Ah friends! I mean, who else can you turn to in your hour of need? Who do you call when your car decides that the middle of the night would be an excellent time not to start and get you home? Even if it feels like an imposition, you can call a friend. They have your back. Right? They are the first ones you think of when life slips sideways. You may not want to be a burden, but you can’t really imagine talking to anyone else. So, you call; you ask; you lay out your struggles; you impose. And you do this with confidence because you have a bond that transcends minor inconveniences. You believe you can trust in that bond; that friendship – to be there when the need arises. Even if the timing is all wrong.

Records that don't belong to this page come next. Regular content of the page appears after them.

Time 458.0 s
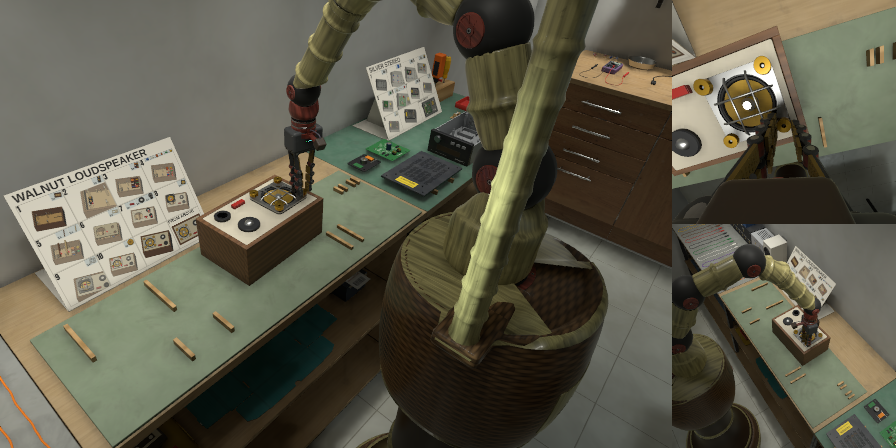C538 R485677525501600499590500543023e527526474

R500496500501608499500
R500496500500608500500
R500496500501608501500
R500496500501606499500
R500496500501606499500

Luke 11:5-8 is a parable about friendship and prayer. We often miss the “friend” part of the parable because we jump to the prayer part. But these two concepts go hand in hand in this parable. Jesus begins the prayer with “Which one of you . . .” This often gets translates, “Suppose . . .” Yet, this was a somewhat common way for Jesus to begin a parable. Which one of you fathers . . . (11:11; cf. 14:28; 15:4; 17:7). This puts the listener into the parable. Which one of you, who are listening to this right now, YOU have a friend. And when Jesus begins this way, there is an implied question: does this scenario seem feasible to you?

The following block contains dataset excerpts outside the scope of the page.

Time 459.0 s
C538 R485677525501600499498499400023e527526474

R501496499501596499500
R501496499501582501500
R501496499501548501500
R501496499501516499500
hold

The scenario is that you have a friend and you have a problem. Another friend has shown up unexpectedly and you don’t have any bread. At this time, and in this part of the world, hospitality was more than a social regulation – it was a religious duty. Making sure that your visiting friends are well fed was tantamount to being a faithful servant of God. Yes, it is the middle of the night and not at all a convenient time to ask a favor. But Jesus’ listeners understood the urgency even if we do not. This man would bring shame to himself and his family if he is unable to be hospitable. So, he risks the imposition. After all, he is approaching the house of a friend.
At the door, he relays the need. Picture him out there speaking as loudly quietly as he could. He may be willing to impose on his friend, but not on his friend’s neighbors. And here is the thing, the “which one of you” has put the listener into the parable. They could see themselves doing this, fully expecting a friend to get out of bed and loan them some bread. Verse seven comes as a shock then. To hear his friend say “do not go on causing trouble for me” would have been like a slap in the face. And its not that his reasons don’t hold some weight. Doors back then were not easy to unlock, and it would have been a noisy affair. Most families lived and slept in the same room. But these obstacles can not compare to the need to be hospitable; to helping a friend in need. Proverbs 3:28 instructs that you should not send a neighbor away empty handed if you have it to give. How much more a friend?

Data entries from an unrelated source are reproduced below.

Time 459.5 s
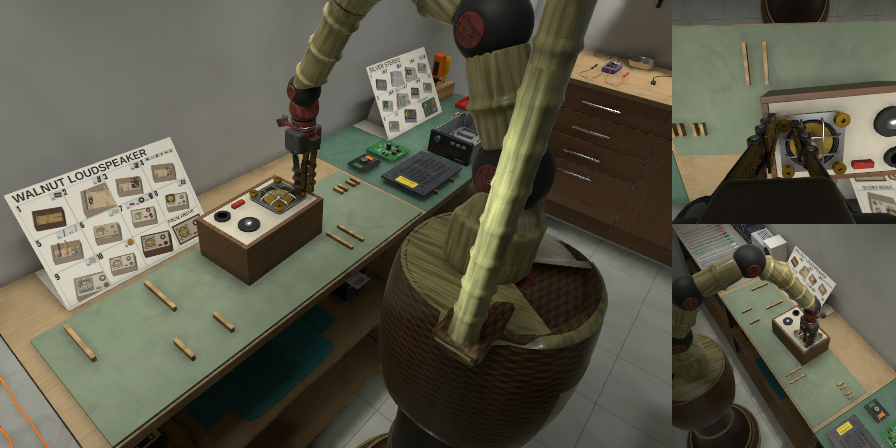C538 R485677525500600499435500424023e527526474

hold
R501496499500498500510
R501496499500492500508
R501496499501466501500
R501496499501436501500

Verse 8 is difficult to say the least. Because of this verse, most take this to be a parable about persistent prayer. But nowhere are we told that the person seeking bread was persistent. We only see him at the door, politely stating his case and asking for bread, once. And there is the problem with the word not meaning persistent. It means “shameless” and is a negative word. Without dredging up all of the arguments because I simply do not have the space, let me tell you what I think seems most likely. Jesus is presenting a scenario that seems very unlikely to his listeners. They cannot imagine a friend behaving this way. You can impose on a friend and expect help, especially when your honor and piety is at risk. Maybe Jesus ends this discussion by saying, even if, in this scenario friendship breaks down, shame will motivate the man inside the house to get up and give his friend bread. After contemplating the reality of facing the town tomorrow, he knows he cannot just go back to sleep. His honor and the honor of his family is on the line. How much more honorable is God? You can approach God as a friend who is honorable. He will do the right thing. When you ask God to give you this day your daily bread, you ask as a friend in need. Will God see your request as an imposition? Will he gripe and complain about the late hour? Friends don’t. Approach as a friend then. God loves you. Ask, plead, seek. This is not about a selfish demand on God. That’s not what friendship is. This is an acknowledgment that when need comes for a surprise visit, the one you think of first to turn to is God. If it doesn’t seem feasible that a friend would turn you away because of minor obstacles, then why does it seem likely that God would. Approach as a friend.